UfukNews. Com, KONSEL – Memasuki tahun 2022, Balai Pengkajian Teknologi Pertanian (BPTP) Sulawesi Tenggara, saat ini konsisten melakukan pembinaan kepada Kelompok Wanita Tani (KWT) Habibie Ainun, (11/1/2022).
Setelah melakukan serangkaian pembekalan berupa workshop dan field trip ke kebun papaya milik petani di Jati Bali, Kabupaten Konawe Selatan, kini anggota KWT, mulai mengaplikasikan pengetahuan yang diperoleh dari serangkaian pembekalan yang telah dijalani.
KWT Habibie Ainun terdiri dari 2 kelompok yakni Kelompok Tepule dan Kelompok Pasir Putih mulai aktif memanfaatkan rumah kebun bibit yang sudah berdiri di lahan masing-masing kelompok. Rumah kebun bibit berukuran 4 x 6 m, terletak tidak jauh dari permukiman penduduk merupakaan bantuan dari Dinas Ketahanan Pangan, Kota Kendari. Selain itu terdapat bantuan saprodi berupa benih, polybag, mulsa plastik dan pupuk sebanyak 1 ton.

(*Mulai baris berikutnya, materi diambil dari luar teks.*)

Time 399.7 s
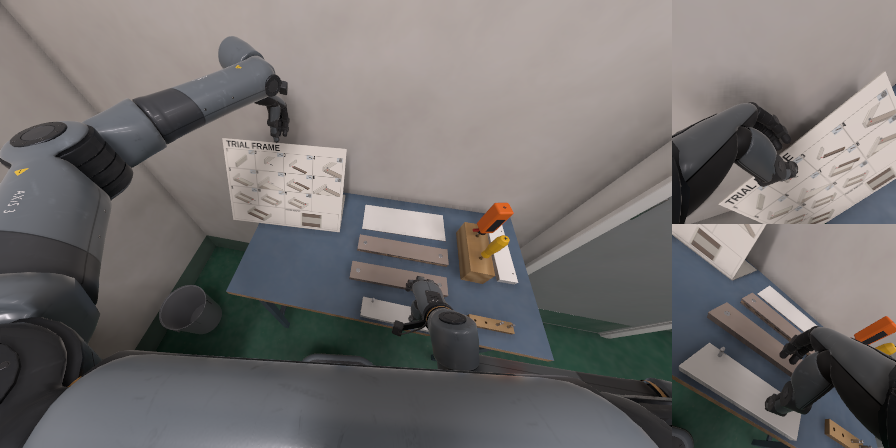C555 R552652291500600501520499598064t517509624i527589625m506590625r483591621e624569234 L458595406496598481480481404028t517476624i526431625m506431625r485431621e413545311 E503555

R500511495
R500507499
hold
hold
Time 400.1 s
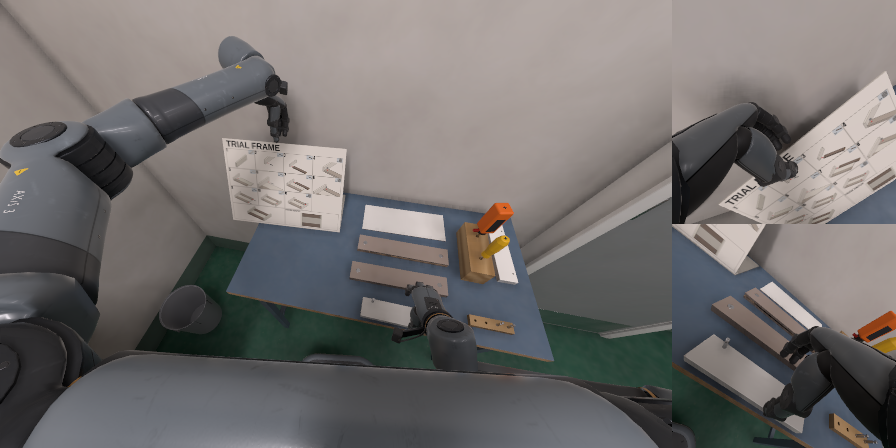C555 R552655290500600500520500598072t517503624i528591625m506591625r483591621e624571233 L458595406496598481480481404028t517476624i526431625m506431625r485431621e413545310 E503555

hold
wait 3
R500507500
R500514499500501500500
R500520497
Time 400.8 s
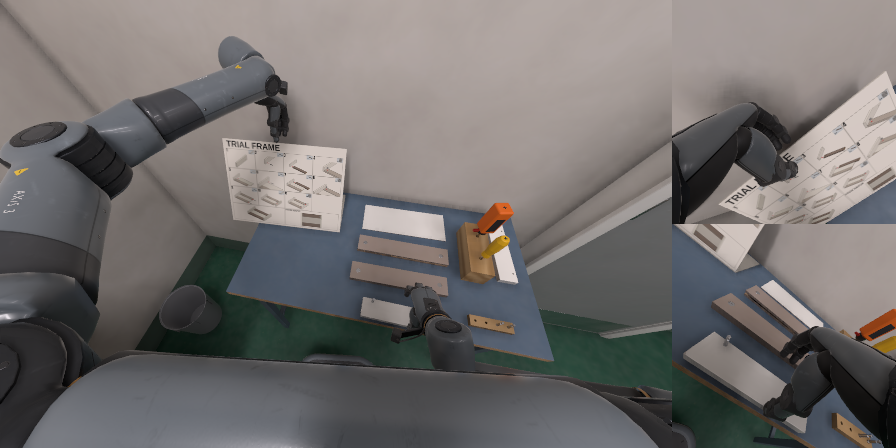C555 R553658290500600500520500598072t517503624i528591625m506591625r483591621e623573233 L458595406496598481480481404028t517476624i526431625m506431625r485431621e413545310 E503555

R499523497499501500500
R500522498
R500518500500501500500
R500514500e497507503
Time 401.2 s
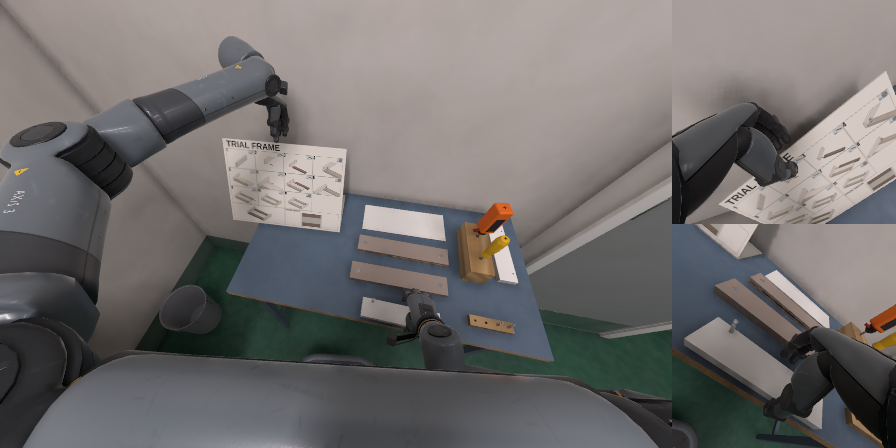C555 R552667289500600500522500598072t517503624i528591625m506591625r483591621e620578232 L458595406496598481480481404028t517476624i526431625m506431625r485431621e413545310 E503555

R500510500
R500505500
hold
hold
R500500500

Kelompok Tepule pekan lalu, 07 Januari 2021 telah melakukan pembibitan dan pemasangan mulsa persiapan tanam yang didampingi penyuluh BPTP Sultra dan Penyuluh Kecamatan Puuwatu, Kota Kendari. Dalam aktivitasnya, KWT Tepule berhasil mengisi 150 polybag, pembibitan tanaman sawi dan pemasangan mulsa plastik pada beberapa bedengan.

Penyuluh BPTP Sultra, Thamrin Kunta, ST. M.Si, mengatakan, pihaknya terus mengawal ibu-ibu terutama dalam keterampilan dan perlakuan tanam.
“Kami terus mendampingi ibu-ibu Kelompok Wanita Tani (KWT) Habibie Ainun, dalam membesarkan kelompoknya, khususnya dalam pengelolaan kebun kelompok dan keterampilan menanam dan pemeliharaan tanaman dikebunnya” urai Tamrin disela-sela mendampingi ibu-ibu membuat bedengan.
Ia menambahkan, pembinaan ini dilakukan secara kontinyu agar ibu-ibu dapat menopang kebutuhan sayuran sehat skala rumah tangga. Tidak menutup kemungkinan hasil kebun bisa menyentuh pasar bila terkelola dengan baik sehingga menjadi sumber tambahan penghasilan.
Sementara itu, Kelompok Wanita Tani (KWT) Tepule, Siti Hajrah, nampak bersemangat mengawal kelompoknya. Berkali-kali ia berusaha menyemangati anggotanya dengan guyonan agar kelompoknya terhibur.
“Alhamdulillah kami sudah berhasil mengisi 150 polybag secara gotong royong, menanam benih sawi dan membuat bedengan. Anggota kami sangat senang dikawal oleh penyuluh BPTP Sultra dan penyuluh Kecamatan Puuwatu, Kota Kendari” jelas ibu Siti Hajrah saat menikmati minuman dinginya usai kegiatan.
Pemandangan serupa juga dilakukan KWT Pasir Putih hari ini, 11 Januari 2021. Linsawati mengatakan, kegiatan pengisian polybag dilakukan dibawah pengawalan ketua kelompoknya. Anggota kelompok bersama penyuluh bergotong royong melakukan pencampuran media tanam dan mengisi polybag.
“Semoga apa yang kami lakukan, bisa menjadi contoh untuk ibu-ibu rumah tangga lain, untuk bergerak demi menghasilkan sayuran dan buah sehat. KWT Pasir Putih akan membibitkan sawi dan akan menyemai benih pepaya, yang nantinya akan ditanam sekitar rumah kebun bibit dan halaman rumah anggota kelompok, ” ringkasnya.